Forward-looking statements and information involve significant risks and uncertainties, should not be read as guarantees of future performance or results and will not necessarily be accurate indicators of whether or not such results will be achieved. A number of factors could cause actual results to differ materially from the results discussed in the forward-looking statements or information, including, but not limited to, the factors discussed below and under “Risk Factors”, and elsewhere in this release, as well as unexpected changes in laws, rules or regulations, or their enforcement by applicable authorities; the failure of parties to contracts with the company to perform as agreed; social or labour unrest; changes in commodity prices; and the failure of exploration programs or studies to deliver anticipated results or results that would justify and support continued exploration, studies, development or operations.
Although the forward-looking statements contained in this release are based upon what management of the company believes are reasonable assumptions, the company cannot assure investors that actual results will be consistent with these forward-looking statements.

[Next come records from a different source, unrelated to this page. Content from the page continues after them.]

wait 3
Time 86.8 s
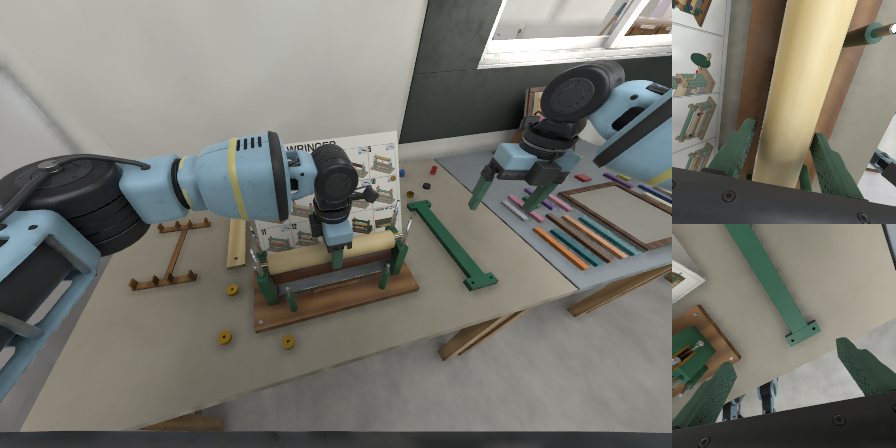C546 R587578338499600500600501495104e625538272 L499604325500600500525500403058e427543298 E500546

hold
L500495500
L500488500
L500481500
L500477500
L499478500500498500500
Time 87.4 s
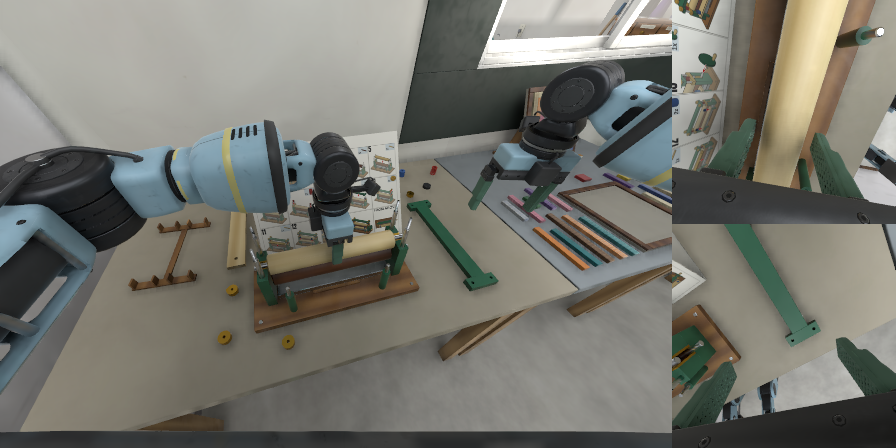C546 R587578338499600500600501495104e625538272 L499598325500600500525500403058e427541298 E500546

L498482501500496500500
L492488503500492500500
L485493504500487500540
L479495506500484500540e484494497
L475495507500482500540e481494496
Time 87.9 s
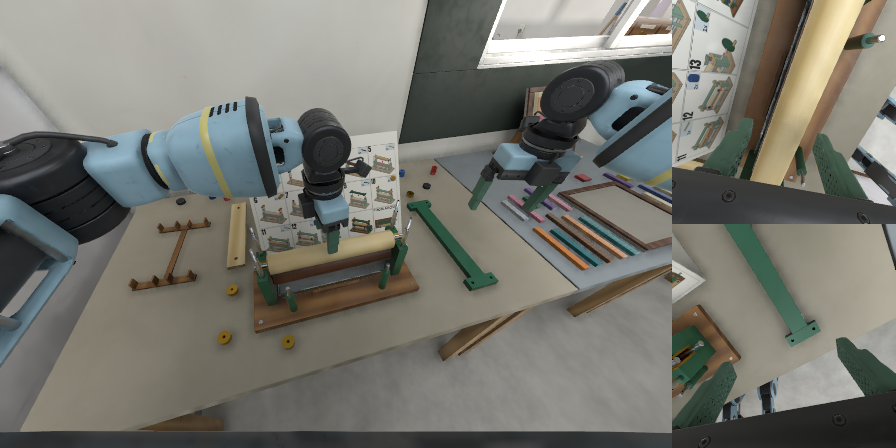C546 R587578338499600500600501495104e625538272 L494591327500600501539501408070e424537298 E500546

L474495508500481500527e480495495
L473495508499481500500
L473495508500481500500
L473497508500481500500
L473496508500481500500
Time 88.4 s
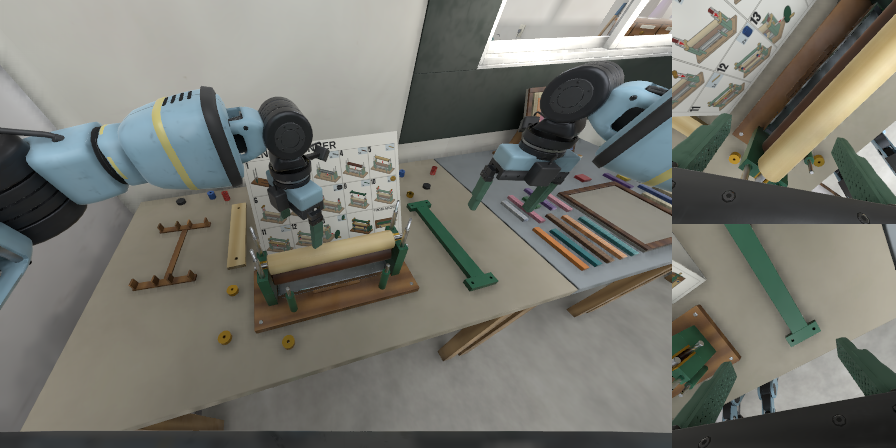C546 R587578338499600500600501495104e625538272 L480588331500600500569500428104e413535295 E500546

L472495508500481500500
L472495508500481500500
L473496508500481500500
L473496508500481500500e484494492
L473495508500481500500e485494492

These forward-looking statements are made as of the date of this release and are expressly qualified in their entirety by this cautionary statement. Subject to applicable securities laws, the company does not assume any obligation to update or revise the forward-looking statements contained herein to reflect events or circumstances occurring after the date of this release.
The company’s actual results could differ materially from those anticipated in these forward-looking statements as a result of the factors set forth below in the “Risk Factors” section in the company’s 2020 Q4 MD&A and its current annual information form.